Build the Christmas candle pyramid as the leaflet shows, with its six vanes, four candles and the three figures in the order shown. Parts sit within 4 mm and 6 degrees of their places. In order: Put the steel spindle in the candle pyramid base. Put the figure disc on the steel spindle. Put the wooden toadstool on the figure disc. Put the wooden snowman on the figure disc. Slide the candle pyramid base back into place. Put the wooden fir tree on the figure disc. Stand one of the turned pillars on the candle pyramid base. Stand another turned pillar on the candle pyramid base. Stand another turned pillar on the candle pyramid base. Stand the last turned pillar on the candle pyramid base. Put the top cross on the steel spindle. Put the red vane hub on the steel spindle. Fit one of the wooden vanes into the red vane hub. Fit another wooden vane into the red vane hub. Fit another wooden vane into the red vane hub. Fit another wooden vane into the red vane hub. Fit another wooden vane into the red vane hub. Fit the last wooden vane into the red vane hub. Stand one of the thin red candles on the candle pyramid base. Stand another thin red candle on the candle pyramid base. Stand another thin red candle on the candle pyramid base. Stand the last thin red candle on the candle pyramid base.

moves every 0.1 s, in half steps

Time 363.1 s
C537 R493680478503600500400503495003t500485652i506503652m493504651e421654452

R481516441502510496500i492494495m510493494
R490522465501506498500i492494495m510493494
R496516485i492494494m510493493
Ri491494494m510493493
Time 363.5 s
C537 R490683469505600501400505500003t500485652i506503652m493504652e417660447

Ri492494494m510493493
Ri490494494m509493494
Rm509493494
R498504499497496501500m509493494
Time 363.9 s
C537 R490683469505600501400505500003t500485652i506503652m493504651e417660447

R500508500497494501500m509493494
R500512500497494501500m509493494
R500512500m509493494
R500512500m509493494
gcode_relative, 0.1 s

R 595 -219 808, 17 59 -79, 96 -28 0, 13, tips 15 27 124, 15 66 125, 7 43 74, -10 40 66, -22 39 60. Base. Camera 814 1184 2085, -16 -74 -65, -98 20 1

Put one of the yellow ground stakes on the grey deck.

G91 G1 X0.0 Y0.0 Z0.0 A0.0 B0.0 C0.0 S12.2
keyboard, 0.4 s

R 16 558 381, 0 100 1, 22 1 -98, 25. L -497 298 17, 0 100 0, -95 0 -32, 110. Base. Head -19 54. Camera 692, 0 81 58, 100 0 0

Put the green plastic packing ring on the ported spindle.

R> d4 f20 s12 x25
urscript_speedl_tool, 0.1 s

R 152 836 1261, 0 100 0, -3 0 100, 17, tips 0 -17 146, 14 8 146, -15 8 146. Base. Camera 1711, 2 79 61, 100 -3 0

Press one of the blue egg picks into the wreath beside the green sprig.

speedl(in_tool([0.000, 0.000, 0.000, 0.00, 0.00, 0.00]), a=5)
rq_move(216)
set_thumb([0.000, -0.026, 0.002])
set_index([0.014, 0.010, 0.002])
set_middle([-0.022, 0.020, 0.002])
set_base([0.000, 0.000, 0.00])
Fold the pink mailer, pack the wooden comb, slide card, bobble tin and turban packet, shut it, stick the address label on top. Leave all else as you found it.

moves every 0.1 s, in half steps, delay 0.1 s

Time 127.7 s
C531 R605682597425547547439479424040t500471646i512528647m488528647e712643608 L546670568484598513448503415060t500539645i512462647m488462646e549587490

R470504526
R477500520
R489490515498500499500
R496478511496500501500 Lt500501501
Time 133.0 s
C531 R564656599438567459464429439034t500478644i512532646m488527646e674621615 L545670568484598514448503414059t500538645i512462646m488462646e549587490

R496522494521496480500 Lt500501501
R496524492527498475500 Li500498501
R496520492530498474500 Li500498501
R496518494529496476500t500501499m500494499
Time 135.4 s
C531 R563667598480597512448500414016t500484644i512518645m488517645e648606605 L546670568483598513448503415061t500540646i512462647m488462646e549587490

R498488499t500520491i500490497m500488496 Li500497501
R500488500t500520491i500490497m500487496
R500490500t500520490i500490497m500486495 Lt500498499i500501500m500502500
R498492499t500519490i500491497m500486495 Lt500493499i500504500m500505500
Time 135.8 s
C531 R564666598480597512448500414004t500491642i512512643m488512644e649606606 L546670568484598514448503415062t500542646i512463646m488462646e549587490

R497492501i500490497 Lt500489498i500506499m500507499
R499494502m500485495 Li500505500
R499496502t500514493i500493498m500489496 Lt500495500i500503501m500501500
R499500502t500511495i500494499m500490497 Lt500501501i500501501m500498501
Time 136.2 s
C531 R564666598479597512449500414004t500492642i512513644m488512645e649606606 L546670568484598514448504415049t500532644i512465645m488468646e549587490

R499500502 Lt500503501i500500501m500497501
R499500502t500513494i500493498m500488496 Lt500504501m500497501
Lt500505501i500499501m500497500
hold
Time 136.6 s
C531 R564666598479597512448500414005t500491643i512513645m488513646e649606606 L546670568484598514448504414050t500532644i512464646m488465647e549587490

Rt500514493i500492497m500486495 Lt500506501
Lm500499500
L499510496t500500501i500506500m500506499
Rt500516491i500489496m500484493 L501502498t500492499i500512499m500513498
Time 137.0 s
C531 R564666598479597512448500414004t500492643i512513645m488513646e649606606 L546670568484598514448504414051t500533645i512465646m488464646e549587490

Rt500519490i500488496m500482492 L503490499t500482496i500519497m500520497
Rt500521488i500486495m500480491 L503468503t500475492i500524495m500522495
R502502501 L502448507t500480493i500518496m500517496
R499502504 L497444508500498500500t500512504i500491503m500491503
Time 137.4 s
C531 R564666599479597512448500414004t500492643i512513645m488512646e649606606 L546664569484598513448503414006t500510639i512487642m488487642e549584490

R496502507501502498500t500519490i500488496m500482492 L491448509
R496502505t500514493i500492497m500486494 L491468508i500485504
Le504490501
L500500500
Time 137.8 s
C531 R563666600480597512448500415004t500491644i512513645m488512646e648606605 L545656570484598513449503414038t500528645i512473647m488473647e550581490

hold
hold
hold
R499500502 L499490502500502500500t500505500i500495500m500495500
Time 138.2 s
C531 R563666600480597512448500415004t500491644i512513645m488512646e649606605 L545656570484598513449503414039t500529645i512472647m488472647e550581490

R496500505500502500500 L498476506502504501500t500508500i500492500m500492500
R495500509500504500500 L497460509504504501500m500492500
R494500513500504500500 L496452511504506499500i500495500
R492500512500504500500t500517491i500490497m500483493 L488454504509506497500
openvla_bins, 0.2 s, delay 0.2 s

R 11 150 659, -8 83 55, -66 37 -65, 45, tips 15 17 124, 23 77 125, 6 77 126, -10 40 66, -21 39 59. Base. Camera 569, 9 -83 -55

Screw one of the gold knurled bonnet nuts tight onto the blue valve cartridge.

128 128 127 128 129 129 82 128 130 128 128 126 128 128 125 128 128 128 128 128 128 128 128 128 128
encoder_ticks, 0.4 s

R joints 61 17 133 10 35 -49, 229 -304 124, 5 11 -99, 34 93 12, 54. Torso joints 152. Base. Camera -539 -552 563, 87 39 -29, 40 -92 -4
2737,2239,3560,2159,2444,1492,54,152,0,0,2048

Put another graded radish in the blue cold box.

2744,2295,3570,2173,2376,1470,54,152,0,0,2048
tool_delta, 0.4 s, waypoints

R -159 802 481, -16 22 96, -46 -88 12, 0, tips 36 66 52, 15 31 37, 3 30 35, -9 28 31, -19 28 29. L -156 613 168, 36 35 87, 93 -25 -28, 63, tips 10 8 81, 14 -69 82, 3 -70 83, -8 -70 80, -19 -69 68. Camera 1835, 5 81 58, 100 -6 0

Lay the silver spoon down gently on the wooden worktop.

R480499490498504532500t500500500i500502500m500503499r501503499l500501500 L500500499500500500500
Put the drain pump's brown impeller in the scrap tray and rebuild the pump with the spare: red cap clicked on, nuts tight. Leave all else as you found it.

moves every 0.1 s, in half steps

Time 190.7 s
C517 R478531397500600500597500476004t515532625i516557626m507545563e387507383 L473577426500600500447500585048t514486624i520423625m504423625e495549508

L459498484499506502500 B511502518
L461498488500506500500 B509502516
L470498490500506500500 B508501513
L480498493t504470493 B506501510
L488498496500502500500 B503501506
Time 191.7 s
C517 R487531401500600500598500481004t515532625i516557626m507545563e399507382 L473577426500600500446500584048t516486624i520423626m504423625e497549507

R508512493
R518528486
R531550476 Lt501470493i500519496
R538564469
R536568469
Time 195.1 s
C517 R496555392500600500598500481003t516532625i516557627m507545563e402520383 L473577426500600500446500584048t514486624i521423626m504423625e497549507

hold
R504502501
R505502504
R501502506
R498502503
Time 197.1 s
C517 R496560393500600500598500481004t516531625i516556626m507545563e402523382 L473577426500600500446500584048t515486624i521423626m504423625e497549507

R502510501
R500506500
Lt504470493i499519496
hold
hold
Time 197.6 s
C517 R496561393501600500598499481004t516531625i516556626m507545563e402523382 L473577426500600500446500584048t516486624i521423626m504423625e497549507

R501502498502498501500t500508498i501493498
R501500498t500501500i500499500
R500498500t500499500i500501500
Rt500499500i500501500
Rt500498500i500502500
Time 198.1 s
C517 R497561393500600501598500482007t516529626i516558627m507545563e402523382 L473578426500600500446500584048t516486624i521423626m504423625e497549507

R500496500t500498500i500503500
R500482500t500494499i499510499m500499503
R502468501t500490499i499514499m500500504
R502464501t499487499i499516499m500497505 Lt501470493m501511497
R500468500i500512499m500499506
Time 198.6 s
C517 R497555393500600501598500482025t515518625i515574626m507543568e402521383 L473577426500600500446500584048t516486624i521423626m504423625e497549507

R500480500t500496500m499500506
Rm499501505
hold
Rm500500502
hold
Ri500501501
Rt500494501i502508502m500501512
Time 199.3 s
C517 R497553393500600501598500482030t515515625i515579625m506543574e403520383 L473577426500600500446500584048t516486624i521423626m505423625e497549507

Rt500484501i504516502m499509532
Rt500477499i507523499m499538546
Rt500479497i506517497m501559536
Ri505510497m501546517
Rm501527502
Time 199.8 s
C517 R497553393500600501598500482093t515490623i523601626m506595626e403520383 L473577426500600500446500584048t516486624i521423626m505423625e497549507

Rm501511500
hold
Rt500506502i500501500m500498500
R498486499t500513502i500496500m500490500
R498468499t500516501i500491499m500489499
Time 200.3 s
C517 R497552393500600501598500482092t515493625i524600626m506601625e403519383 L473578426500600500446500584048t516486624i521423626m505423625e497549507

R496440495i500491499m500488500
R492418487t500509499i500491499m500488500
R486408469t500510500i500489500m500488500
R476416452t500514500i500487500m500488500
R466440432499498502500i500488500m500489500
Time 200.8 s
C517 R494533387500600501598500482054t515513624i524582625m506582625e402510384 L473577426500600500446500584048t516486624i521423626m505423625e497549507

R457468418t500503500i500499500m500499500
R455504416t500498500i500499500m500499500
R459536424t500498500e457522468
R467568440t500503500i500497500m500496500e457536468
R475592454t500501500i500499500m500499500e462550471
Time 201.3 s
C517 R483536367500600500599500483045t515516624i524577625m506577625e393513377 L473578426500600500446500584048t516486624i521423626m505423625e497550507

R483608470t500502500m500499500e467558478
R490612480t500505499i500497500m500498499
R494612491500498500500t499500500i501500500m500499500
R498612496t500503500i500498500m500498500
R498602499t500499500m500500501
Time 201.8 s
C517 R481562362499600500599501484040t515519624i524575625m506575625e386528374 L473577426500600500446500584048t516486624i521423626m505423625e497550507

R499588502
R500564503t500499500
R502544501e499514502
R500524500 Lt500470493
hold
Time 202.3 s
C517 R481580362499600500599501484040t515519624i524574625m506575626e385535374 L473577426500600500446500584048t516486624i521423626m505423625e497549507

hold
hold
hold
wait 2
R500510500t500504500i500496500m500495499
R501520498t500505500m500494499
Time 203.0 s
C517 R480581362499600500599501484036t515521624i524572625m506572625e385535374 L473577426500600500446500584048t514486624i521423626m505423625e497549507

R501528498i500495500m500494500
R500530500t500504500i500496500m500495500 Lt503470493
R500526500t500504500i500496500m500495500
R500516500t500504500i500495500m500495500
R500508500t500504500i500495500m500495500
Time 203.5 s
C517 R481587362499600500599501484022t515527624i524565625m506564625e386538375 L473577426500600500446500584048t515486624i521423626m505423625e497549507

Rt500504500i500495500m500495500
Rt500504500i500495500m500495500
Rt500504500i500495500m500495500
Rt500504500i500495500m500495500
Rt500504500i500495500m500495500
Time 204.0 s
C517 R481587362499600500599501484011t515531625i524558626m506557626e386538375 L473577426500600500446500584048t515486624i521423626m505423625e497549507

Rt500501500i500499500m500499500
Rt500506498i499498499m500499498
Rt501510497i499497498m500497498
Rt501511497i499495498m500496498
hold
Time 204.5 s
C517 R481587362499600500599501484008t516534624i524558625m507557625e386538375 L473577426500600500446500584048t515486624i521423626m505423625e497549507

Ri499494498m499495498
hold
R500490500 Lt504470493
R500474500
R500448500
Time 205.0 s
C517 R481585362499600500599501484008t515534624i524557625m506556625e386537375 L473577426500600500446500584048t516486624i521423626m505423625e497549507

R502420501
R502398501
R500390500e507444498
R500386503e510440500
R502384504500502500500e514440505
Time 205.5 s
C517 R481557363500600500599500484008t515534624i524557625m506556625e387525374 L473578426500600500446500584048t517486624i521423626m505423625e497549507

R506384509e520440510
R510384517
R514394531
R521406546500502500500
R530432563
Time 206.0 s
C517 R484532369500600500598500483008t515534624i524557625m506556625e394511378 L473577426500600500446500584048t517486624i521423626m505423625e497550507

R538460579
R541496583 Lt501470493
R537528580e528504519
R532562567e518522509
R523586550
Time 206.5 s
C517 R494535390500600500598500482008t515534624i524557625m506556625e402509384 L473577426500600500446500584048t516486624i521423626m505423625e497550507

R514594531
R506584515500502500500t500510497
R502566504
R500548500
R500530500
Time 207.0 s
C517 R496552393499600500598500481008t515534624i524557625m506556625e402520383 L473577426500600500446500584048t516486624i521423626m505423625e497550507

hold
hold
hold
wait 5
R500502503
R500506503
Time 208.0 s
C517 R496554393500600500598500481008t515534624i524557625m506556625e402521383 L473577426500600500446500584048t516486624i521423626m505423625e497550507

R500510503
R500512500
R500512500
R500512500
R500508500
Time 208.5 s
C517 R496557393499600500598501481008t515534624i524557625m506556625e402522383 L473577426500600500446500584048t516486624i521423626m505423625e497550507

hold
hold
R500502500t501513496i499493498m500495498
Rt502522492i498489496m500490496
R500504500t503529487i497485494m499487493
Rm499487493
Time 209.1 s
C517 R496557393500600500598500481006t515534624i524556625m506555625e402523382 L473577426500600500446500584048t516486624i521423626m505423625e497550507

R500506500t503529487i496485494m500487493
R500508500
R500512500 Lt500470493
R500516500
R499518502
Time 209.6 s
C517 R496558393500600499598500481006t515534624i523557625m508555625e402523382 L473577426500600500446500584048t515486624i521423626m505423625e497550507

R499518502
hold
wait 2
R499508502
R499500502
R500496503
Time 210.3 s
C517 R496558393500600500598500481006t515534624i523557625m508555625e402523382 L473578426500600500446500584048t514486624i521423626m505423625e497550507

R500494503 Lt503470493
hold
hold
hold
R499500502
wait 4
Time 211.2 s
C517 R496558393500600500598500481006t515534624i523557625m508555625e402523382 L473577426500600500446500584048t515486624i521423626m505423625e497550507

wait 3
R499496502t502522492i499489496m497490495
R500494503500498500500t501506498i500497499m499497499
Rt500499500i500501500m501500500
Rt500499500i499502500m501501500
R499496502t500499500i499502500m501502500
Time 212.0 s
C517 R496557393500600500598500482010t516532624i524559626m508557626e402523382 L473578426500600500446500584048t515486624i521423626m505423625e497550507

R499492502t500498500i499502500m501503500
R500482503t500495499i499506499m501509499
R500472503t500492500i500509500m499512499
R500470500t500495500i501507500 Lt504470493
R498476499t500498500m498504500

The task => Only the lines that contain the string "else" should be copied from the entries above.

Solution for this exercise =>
Fold the pink mailer, pack the wooden comb, slide card, bobble tin and turban packet, shut it, stick the address label on top. Leave all else as you found it.
Put the drain pump's brown impeller in the scrap tray and rebuild the pump with the spare: red cap clicked on, nuts tight. Leave all else as you found it.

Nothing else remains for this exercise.